Carver didn’t say he wouldn’t, didn’t say he would.

Didn’t even say good-bye when Strait walked from the office.

10

A
FTER STRAIT HAD LEFT
the office, Carver talked by phone to a Del Moray woman who wanted him to follow her husband to confirm adultery with her teenage sister. She told him she’d be in to see him and make arrangements, but he wasn’t sure if she’d show. There was no telling where an investigation might lead, and who’d be hurt by spilled acid. So that kind of thing usually stayed within a family. Sometimes everything worked out, sometimes it festered and the poison spread.

Carver spent most of the day dunning people who owed him money, the only paperwork he enjoyed.

The hours slipped past and the woman who suspected her husband and sister of having an affair didn’t come into the office. Carver skipped lunch and ate supper alone in Del Moray, and considered driving by Edwina’s to see if she was home. Then he decided against it. He lowered the Olds’s canvas top and drove north along the coast toward his beach cottage, while the sea went from blue to dark green as the sun arced like a slow-motion meteor toward land.

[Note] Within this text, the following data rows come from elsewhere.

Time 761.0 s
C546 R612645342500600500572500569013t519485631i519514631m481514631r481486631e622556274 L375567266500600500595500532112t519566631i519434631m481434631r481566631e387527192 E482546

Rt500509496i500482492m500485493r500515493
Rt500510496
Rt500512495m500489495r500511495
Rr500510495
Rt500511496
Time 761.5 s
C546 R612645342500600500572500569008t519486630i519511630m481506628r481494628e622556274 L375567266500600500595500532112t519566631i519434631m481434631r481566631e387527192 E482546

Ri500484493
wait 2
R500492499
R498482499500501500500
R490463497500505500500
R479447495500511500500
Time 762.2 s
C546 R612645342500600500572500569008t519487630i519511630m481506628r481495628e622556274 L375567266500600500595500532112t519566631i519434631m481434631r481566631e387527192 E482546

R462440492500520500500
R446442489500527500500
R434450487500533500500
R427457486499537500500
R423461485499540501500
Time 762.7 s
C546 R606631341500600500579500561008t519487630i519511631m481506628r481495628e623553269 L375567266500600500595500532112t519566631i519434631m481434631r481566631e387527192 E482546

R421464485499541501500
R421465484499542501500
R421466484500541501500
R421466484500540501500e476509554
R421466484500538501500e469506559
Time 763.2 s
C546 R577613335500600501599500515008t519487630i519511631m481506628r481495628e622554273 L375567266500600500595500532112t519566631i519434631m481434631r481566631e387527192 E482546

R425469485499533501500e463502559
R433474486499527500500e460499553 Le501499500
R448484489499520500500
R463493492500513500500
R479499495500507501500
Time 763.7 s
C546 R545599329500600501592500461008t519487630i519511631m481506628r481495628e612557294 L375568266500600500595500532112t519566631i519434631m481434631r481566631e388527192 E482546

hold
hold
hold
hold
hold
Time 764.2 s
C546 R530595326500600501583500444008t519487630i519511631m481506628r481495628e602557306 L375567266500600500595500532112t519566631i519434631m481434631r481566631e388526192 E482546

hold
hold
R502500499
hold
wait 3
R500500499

She was waiting inside the cottage, sitting on the small sofa with her legs crossed, wearing a flowered, silky white blouse and white shorts that showed off her tanned thighs. Seeing her there made Carver ache when he thought of losing her. The dependency he’d feared had become fact.

When he leaned on his cane and closed the door behind him, she said, “I thought we oughta talk.”

Carver limped over behind the breakfast counter and opened the refrigerator. He got out a Budweiser and popped the tab, spilling some of the cold, fizzy beer to form a small puddle on the wood floor. Bracing with the cane, he spread the dampness around with the sole of his shoe. He came out from behind the counter and said, “Well, we didn’t do much talking last night.”